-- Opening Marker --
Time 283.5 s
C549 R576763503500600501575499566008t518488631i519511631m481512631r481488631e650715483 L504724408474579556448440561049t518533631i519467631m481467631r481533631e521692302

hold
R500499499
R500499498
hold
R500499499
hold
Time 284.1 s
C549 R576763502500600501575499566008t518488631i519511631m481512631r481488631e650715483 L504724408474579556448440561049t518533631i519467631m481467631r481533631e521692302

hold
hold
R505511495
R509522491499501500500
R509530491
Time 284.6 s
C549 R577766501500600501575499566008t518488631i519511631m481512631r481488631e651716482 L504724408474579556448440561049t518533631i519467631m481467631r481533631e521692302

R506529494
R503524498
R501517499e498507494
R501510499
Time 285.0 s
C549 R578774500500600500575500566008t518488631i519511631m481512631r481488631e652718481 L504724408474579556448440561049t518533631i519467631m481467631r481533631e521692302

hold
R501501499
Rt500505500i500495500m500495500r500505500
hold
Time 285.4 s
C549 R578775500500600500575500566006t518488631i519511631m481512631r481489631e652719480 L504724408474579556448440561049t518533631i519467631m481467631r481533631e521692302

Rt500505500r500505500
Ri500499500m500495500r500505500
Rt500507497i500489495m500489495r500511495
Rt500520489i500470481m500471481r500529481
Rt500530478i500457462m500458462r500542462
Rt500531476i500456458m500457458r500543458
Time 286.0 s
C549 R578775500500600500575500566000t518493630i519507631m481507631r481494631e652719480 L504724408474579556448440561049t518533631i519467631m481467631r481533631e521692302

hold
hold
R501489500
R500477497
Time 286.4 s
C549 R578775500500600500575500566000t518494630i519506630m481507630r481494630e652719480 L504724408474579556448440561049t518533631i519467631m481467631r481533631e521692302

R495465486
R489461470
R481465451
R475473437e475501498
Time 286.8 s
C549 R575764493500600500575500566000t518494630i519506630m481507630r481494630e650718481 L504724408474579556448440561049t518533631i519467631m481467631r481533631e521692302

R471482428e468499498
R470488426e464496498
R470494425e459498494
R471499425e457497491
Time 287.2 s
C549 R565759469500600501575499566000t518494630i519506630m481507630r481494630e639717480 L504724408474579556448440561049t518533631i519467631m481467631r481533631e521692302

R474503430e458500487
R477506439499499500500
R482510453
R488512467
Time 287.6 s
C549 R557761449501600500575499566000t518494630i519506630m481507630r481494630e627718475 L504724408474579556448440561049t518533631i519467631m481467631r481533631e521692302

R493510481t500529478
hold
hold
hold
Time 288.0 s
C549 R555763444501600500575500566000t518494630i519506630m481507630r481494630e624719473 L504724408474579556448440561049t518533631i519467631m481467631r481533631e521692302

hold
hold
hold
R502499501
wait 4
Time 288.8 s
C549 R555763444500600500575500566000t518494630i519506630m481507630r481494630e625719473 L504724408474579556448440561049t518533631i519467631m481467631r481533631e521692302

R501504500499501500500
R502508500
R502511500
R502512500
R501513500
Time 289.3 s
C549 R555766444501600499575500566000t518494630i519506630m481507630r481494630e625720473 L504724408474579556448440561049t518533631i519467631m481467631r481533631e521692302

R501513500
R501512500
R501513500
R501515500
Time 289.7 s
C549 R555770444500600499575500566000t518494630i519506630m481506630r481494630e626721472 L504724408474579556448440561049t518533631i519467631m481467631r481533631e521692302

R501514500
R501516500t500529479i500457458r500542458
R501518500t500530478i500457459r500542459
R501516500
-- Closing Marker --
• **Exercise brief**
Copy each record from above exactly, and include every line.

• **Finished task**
Time 283.5 s
C549 R576763503500600501575499566008t518488631i519511631m481512631r481488631e650715483 L504724408474579556448440561049t518533631i519467631m481467631r481533631e521692302

hold
R500499499
R500499498
hold
R500499499
hold
Time 284.1 s
C549 R576763502500600501575499566008t518488631i519511631m481512631r481488631e650715483 L504724408474579556448440561049t518533631i519467631m481467631r481533631e521692302

hold
hold
R505511495
R509522491499501500500
R509530491
Time 284.6 s
C549 R577766501500600501575499566008t518488631i519511631m481512631r481488631e651716482 L504724408474579556448440561049t518533631i519467631m481467631r481533631e521692302

R506529494
R503524498
R501517499e498507494
R501510499
Time 285.0 s
C549 R578774500500600500575500566008t518488631i519511631m481512631r481488631e652718481 L504724408474579556448440561049t518533631i519467631m481467631r481533631e521692302

hold
R501501499
Rt500505500i500495500m500495500r500505500
hold
Time 285.4 s
C549 R578775500500600500575500566006t518488631i519511631m481512631r481489631e652719480 L504724408474579556448440561049t518533631i519467631m481467631r481533631e521692302

Rt500505500r500505500
Ri500499500m500495500r500505500
Rt500507497i500489495m500489495r500511495
Rt500520489i500470481m500471481r500529481
Rt500530478i500457462m500458462r500542462
Rt500531476i500456458m500457458r500543458
Time 286.0 s
C549 R578775500500600500575500566000t518493630i519507631m481507631r481494631e652719480 L504724408474579556448440561049t518533631i519467631m481467631r481533631e521692302

hold
hold
R501489500
R500477497
Time 286.4 s
C549 R578775500500600500575500566000t518494630i519506630m481507630r481494630e652719480 L504724408474579556448440561049t518533631i519467631m481467631r481533631e521692302

R495465486
R489461470
R481465451
R475473437e475501498
Time 286.8 s
C549 R575764493500600500575500566000t518494630i519506630m481507630r481494630e650718481 L504724408474579556448440561049t518533631i519467631m481467631r481533631e521692302

R471482428e468499498
R470488426e464496498
R470494425e459498494
R471499425e457497491
Time 287.2 s
C549 R565759469500600501575499566000t518494630i519506630m481507630r481494630e639717480 L504724408474579556448440561049t518533631i519467631m481467631r481533631e521692302

R474503430e458500487
R477506439499499500500
R482510453
R488512467
Time 287.6 s
C549 R557761449501600500575499566000t518494630i519506630m481507630r481494630e627718475 L504724408474579556448440561049t518533631i519467631m481467631r481533631e521692302

R493510481t500529478
hold
hold
hold
Time 288.0 s
C549 R555763444501600500575500566000t518494630i519506630m481507630r481494630e624719473 L504724408474579556448440561049t518533631i519467631m481467631r481533631e521692302

hold
hold
hold
R502499501
wait 4
Time 288.8 s
C549 R555763444500600500575500566000t518494630i519506630m481507630r481494630e625719473 L504724408474579556448440561049t518533631i519467631m481467631r481533631e521692302

R501504500499501500500
R502508500
R502511500
R502512500
R501513500
Time 289.3 s
C549 R555766444501600499575500566000t518494630i519506630m481507630r481494630e625720473 L504724408474579556448440561049t518533631i519467631m481467631r481533631e521692302

R501513500
R501512500
R501513500
R501515500
Time 289.7 s
C549 R555770444500600499575500566000t518494630i519506630m481506630r481494630e626721472 L504724408474579556448440561049t518533631i519467631m481467631r481533631e521692302

R501514500
R501516500t500529479i500457458r500542458
R501518500t500530478i500457459r500542459
R501516500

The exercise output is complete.